Hacker News new | ask | show | jobs
by morgante 3561 days ago
> It has to be in a book, codified and signed off on?

The point is for rules to be formal then the must be formalized somehow and codified. This could be online or in a book, but the point is that there must be some clear delineation between when the rules are followed and when they are broken. Otherwise what's the meaning of "formal" rules?

> If so, aren't these kind of antithetical to AAVE on the face of it?

Yes. My argument is that AAVE, almost by definition, is an informal dialect without formalized rules.
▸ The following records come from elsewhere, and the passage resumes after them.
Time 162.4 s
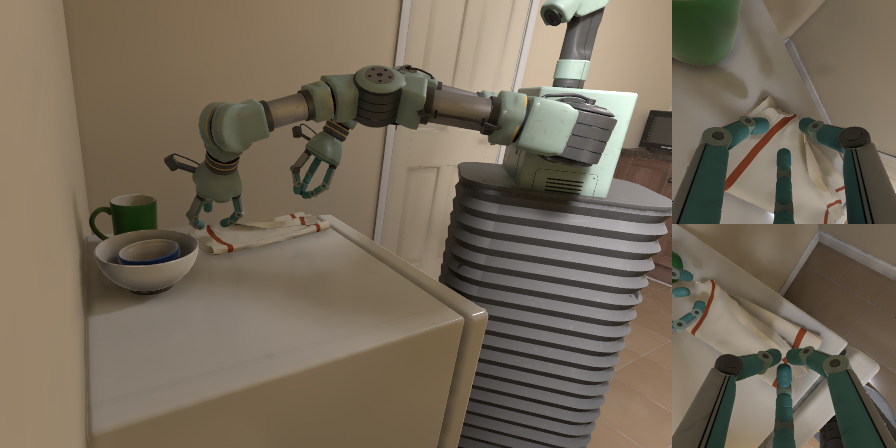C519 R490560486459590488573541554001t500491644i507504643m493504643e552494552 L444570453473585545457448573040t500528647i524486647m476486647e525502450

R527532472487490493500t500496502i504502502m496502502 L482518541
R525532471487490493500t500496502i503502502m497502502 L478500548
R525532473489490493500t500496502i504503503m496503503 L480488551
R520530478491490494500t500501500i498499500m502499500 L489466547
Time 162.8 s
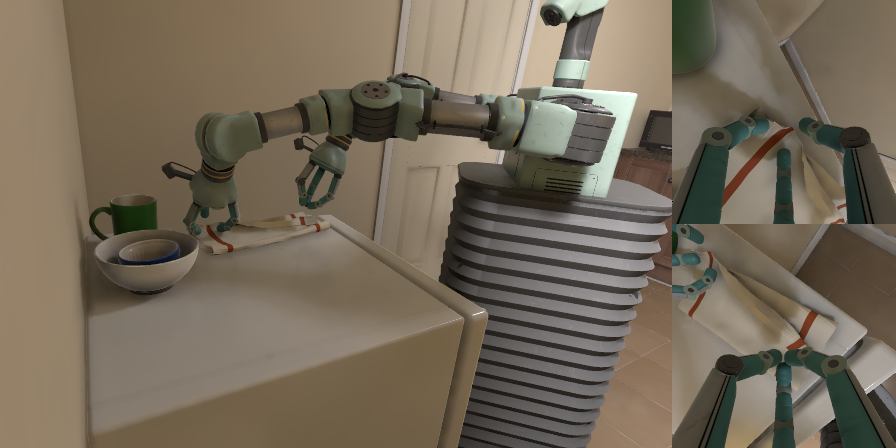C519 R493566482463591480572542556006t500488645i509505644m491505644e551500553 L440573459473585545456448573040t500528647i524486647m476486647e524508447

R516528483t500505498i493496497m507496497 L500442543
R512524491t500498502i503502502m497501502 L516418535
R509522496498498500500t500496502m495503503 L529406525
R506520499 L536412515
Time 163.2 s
This is getting rather off topic, but I think it relates to the original point of why NLP might start with Standard English even if you are not biased. A large corpus of Standard English text (such as from the WSJ) will generally be very internally consistent precisely because it follows a set of formal rules codified into a style guide. As there is no such equivalent for AAVE, even gathering a large and internally consistent corpus of AAVE text seems prohibitively difficult. That being said, I do hope researchers are working on gathering text from Twitter to build up new training sets.

1 comments

The point is for rules to be formal then the must be formalized somehow and codified

So every form of English is an "informal dialect" then? Because this ain't French with the Académie publishing strict rules for use of the language. Do you also say that the languages of remote Amazon tribes aren't "real languages" because they don't have a formal government body publishing written rules?

Or do you just want to bash on AAVE and are grasping at straws for reasons why?

> So every form of English is an "informal dialect" then?

Yes, the majority of spoken English does not follow the rules of Standard English. Pretending that such rules don't exist is willful ignorance though: the WSJ obviously write a more formalized version of English than teenagers do in text messages.

> Do you also say that the languages of remote Amazon tribes aren't "real languages" because they don't have a formal government body publishing written rules?

Nowhere did I say that AAVE is "not a real language" because it's less formalized than Standard English. Prior to spelling reforms, English itself was extremely inconsistent and informal, but I certainly don't pretend that it wasn't a language.

> Or do you just want to bash on AAVE and are grasping at straws for reasons why?

I'm not trying to bash AAVE. In fact, I'd even posit that the reason AAVE isn't more codified is perhaps because of racial bias which treated it simply as "incorrect" English instead of a separate dialect worthy of formalization. Pretending that all languages are equally formalized is simply willful ignorance though.